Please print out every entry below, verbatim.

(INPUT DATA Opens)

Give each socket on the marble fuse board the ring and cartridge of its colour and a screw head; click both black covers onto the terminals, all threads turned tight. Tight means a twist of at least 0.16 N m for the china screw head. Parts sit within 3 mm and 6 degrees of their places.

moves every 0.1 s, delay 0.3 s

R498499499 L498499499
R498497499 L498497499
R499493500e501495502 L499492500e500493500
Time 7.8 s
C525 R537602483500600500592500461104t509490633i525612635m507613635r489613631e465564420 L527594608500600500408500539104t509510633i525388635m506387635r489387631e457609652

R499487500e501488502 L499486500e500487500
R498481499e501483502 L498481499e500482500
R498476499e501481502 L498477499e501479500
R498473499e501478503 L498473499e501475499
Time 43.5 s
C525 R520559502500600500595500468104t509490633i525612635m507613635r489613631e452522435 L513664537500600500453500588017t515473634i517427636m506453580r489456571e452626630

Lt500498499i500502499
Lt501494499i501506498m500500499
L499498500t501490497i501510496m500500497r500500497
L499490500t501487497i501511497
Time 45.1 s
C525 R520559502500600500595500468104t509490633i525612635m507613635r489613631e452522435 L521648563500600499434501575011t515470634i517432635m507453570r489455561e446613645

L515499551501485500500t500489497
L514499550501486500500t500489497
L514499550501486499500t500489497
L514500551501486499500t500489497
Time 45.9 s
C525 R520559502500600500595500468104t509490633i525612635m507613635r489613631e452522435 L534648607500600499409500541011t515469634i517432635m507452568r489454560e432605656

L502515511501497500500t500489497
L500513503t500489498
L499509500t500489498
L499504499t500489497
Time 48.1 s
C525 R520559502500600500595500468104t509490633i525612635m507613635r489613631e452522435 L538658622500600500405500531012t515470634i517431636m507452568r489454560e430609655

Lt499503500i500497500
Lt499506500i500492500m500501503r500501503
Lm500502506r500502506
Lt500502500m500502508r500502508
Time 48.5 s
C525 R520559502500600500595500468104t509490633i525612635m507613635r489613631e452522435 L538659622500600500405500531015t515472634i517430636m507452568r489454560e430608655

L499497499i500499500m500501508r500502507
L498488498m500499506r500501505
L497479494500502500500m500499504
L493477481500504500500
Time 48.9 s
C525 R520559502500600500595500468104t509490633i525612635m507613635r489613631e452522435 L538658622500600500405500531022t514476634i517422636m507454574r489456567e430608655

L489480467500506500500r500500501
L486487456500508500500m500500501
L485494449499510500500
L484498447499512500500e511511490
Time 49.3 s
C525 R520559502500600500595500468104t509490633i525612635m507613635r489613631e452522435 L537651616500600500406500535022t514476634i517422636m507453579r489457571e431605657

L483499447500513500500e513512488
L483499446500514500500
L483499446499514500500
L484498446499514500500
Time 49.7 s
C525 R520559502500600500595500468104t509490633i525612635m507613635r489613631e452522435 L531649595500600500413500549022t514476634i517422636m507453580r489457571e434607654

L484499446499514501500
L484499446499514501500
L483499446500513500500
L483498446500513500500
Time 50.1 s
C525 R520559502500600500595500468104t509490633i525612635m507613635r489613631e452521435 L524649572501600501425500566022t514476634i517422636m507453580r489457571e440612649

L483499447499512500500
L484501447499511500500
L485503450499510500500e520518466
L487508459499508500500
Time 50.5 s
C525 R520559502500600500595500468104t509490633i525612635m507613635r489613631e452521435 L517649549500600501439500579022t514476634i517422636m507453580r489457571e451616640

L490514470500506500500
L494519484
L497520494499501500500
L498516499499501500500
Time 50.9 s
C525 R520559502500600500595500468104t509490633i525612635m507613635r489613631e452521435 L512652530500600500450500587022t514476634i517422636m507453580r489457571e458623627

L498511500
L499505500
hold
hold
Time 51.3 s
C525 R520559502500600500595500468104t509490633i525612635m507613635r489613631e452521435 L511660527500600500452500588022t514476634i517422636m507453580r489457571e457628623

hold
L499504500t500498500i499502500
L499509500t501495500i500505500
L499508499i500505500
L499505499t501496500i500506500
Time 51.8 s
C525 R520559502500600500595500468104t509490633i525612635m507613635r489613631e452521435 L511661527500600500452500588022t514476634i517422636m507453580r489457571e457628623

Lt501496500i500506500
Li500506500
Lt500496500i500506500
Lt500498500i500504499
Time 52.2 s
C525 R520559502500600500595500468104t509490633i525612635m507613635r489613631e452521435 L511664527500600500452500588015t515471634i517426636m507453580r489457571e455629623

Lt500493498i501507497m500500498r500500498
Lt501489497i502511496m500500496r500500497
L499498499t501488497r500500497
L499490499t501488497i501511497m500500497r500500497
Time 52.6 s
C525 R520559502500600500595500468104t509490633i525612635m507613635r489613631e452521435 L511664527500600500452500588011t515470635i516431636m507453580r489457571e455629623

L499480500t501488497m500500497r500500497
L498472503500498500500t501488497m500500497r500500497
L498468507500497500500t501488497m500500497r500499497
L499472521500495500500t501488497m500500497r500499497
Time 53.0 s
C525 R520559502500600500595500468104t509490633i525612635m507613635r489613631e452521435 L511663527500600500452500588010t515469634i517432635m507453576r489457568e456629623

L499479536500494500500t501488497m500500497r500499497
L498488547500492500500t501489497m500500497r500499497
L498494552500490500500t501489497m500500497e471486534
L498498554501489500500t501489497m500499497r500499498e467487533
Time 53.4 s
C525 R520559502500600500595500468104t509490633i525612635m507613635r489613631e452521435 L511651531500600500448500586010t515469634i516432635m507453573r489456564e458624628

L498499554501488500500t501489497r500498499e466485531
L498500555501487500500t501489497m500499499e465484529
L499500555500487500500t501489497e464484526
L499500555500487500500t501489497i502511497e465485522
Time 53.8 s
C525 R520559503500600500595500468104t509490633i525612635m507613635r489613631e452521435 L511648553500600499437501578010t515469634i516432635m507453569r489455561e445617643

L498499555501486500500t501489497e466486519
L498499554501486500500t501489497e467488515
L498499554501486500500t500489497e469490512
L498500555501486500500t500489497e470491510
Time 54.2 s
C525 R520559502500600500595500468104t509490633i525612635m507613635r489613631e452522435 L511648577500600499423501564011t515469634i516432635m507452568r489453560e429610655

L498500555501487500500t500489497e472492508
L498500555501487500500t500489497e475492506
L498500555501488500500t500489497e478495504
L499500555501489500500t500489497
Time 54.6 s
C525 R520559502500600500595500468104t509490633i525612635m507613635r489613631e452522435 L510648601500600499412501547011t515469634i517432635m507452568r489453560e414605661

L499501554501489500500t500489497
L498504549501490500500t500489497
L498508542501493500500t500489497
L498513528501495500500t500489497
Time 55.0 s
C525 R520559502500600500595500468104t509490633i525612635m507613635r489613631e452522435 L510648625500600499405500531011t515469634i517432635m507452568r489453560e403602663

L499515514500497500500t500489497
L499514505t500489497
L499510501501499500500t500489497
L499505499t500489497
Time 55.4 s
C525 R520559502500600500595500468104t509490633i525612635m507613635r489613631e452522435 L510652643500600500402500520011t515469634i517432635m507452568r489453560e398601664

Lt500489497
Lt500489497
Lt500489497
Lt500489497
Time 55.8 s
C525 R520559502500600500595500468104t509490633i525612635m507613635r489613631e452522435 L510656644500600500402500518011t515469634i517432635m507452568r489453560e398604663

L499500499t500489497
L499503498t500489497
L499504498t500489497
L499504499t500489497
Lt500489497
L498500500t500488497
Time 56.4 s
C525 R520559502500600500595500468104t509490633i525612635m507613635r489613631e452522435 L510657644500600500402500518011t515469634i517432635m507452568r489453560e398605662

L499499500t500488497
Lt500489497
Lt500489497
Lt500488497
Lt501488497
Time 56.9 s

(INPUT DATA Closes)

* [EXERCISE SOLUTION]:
Give each socket on the marble fuse board the ring and cartridge of its colour and a screw head; click both black covers onto the terminals, all threads turned tight. Tight means a twist of at least 0.16 N m for the china screw head. Parts sit within 3 mm and 6 degrees of their places.

moves every 0.1 s, delay 0.3 s

R498499499 L498499499
R498497499 L498497499
R499493500e501495502 L499492500e500493500
Time 7.8 s
C525 R537602483500600500592500461104t509490633i525612635m507613635r489613631e465564420 L527594608500600500408500539104t509510633i525388635m506387635r489387631e457609652

R499487500e501488502 L499486500e500487500
R498481499e501483502 L498481499e500482500
R498476499e501481502 L498477499e501479500
R498473499e501478503 L498473499e501475499
Time 43.5 s
C525 R520559502500600500595500468104t509490633i525612635m507613635r489613631e452522435 L513664537500600500453500588017t515473634i517427636m506453580r489456571e452626630

Lt500498499i500502499
Lt501494499i501506498m500500499
L499498500t501490497i501510496m500500497r500500497
L499490500t501487497i501511497
Time 45.1 s
C525 R520559502500600500595500468104t509490633i525612635m507613635r489613631e452522435 L521648563500600499434501575011t515470634i517432635m507453570r489455561e446613645

L515499551501485500500t500489497
L514499550501486500500t500489497
L514499550501486499500t500489497
L514500551501486499500t500489497
Time 45.9 s
C525 R520559502500600500595500468104t509490633i525612635m507613635r489613631e452522435 L534648607500600499409500541011t515469634i517432635m507452568r489454560e432605656

L502515511501497500500t500489497
L500513503t500489498
L499509500t500489498
L499504499t500489497
Time 48.1 s
C525 R520559502500600500595500468104t509490633i525612635m507613635r489613631e452522435 L538658622500600500405500531012t515470634i517431636m507452568r489454560e430609655

Lt499503500i500497500
Lt499506500i500492500m500501503r500501503
Lm500502506r500502506
Lt500502500m500502508r500502508
Time 48.5 s
C525 R520559502500600500595500468104t509490633i525612635m507613635r489613631e452522435 L538659622500600500405500531015t515472634i517430636m507452568r489454560e430608655

L499497499i500499500m500501508r500502507
L498488498m500499506r500501505
L497479494500502500500m500499504
L493477481500504500500
Time 48.9 s
C525 R520559502500600500595500468104t509490633i525612635m507613635r489613631e452522435 L538658622500600500405500531022t514476634i517422636m507454574r489456567e430608655

L489480467500506500500r500500501
L486487456500508500500m500500501
L485494449499510500500
L484498447499512500500e511511490
Time 49.3 s
C525 R520559502500600500595500468104t509490633i525612635m507613635r489613631e452522435 L537651616500600500406500535022t514476634i517422636m507453579r489457571e431605657

L483499447500513500500e513512488
L483499446500514500500
L483499446499514500500
L484498446499514500500
Time 49.7 s
C525 R520559502500600500595500468104t509490633i525612635m507613635r489613631e452522435 L531649595500600500413500549022t514476634i517422636m507453580r489457571e434607654

L484499446499514501500
L484499446499514501500
L483499446500513500500
L483498446500513500500
Time 50.1 s
C525 R520559502500600500595500468104t509490633i525612635m507613635r489613631e452521435 L524649572501600501425500566022t514476634i517422636m507453580r489457571e440612649

L483499447499512500500
L484501447499511500500
L485503450499510500500e520518466
L487508459499508500500
Time 50.5 s
C525 R520559502500600500595500468104t509490633i525612635m507613635r489613631e452521435 L517649549500600501439500579022t514476634i517422636m507453580r489457571e451616640

L490514470500506500500
L494519484
L497520494499501500500
L498516499499501500500
Time 50.9 s
C525 R520559502500600500595500468104t509490633i525612635m507613635r489613631e452521435 L512652530500600500450500587022t514476634i517422636m507453580r489457571e458623627

L498511500
L499505500
hold
hold
Time 51.3 s
C525 R520559502500600500595500468104t509490633i525612635m507613635r489613631e452521435 L511660527500600500452500588022t514476634i517422636m507453580r489457571e457628623

hold
L499504500t500498500i499502500
L499509500t501495500i500505500
L499508499i500505500
L499505499t501496500i500506500
Time 51.8 s
C525 R520559502500600500595500468104t509490633i525612635m507613635r489613631e452521435 L511661527500600500452500588022t514476634i517422636m507453580r489457571e457628623

Lt501496500i500506500
Li500506500
Lt500496500i500506500
Lt500498500i500504499
Time 52.2 s
C525 R520559502500600500595500468104t509490633i525612635m507613635r489613631e452521435 L511664527500600500452500588015t515471634i517426636m507453580r489457571e455629623

Lt500493498i501507497m500500498r500500498
Lt501489497i502511496m500500496r500500497
L499498499t501488497r500500497
L499490499t501488497i501511497m500500497r500500497
Time 52.6 s
C525 R520559502500600500595500468104t509490633i525612635m507613635r489613631e452521435 L511664527500600500452500588011t515470635i516431636m507453580r489457571e455629623

L499480500t501488497m500500497r500500497
L498472503500498500500t501488497m500500497r500500497
L498468507500497500500t501488497m500500497r500499497
L499472521500495500500t501488497m500500497r500499497
Time 53.0 s
C525 R520559502500600500595500468104t509490633i525612635m507613635r489613631e452521435 L511663527500600500452500588010t515469634i517432635m507453576r489457568e456629623

L499479536500494500500t501488497m500500497r500499497
L498488547500492500500t501489497m500500497r500499497
L498494552500490500500t501489497m500500497e471486534
L498498554501489500500t501489497m500499497r500499498e467487533
Time 53.4 s
C525 R520559502500600500595500468104t509490633i525612635m507613635r489613631e452521435 L511651531500600500448500586010t515469634i516432635m507453573r489456564e458624628

L498499554501488500500t501489497r500498499e466485531
L498500555501487500500t501489497m500499499e465484529
L499500555500487500500t501489497e464484526
L499500555500487500500t501489497i502511497e465485522
Time 53.8 s
C525 R520559503500600500595500468104t509490633i525612635m507613635r489613631e452521435 L511648553500600499437501578010t515469634i516432635m507453569r489455561e445617643

L498499555501486500500t501489497e466486519
L498499554501486500500t501489497e467488515
L498499554501486500500t500489497e469490512
L498500555501486500500t500489497e470491510
Time 54.2 s
C525 R520559502500600500595500468104t509490633i525612635m507613635r489613631e452522435 L511648577500600499423501564011t515469634i516432635m507452568r489453560e429610655

L498500555501487500500t500489497e472492508
L498500555501487500500t500489497e475492506
L498500555501488500500t500489497e478495504
L499500555501489500500t500489497
Time 54.6 s
C525 R520559502500600500595500468104t509490633i525612635m507613635r489613631e452522435 L510648601500600499412501547011t515469634i517432635m507452568r489453560e414605661

L499501554501489500500t500489497
L498504549501490500500t500489497
L498508542501493500500t500489497
L498513528501495500500t500489497
Time 55.0 s
C525 R520559502500600500595500468104t509490633i525612635m507613635r489613631e452522435 L510648625500600499405500531011t515469634i517432635m507452568r489453560e403602663

L499515514500497500500t500489497
L499514505t500489497
L499510501501499500500t500489497
L499505499t500489497
Time 55.4 s
C525 R520559502500600500595500468104t509490633i525612635m507613635r489613631e452522435 L510652643500600500402500520011t515469634i517432635m507452568r489453560e398601664

Lt500489497
Lt500489497
Lt500489497
Lt500489497
Time 55.8 s
C525 R520559502500600500595500468104t509490633i525612635m507613635r489613631e452522435 L510656644500600500402500518011t515469634i517432635m507452568r489453560e398604663

L499500499t500489497
L499503498t500489497
L499504498t500489497
L499504499t500489497
Lt500489497
L498500500t500488497
Time 56.4 s
C525 R520559502500600500595500468104t509490633i525612635m507613635r489613631e452522435 L510657644500600500402500518011t515469634i517432635m507452568r489453560e398605662

L499499500t500488497
Lt500489497
Lt500489497
Lt500488497
Lt501488497
Time 56.9 s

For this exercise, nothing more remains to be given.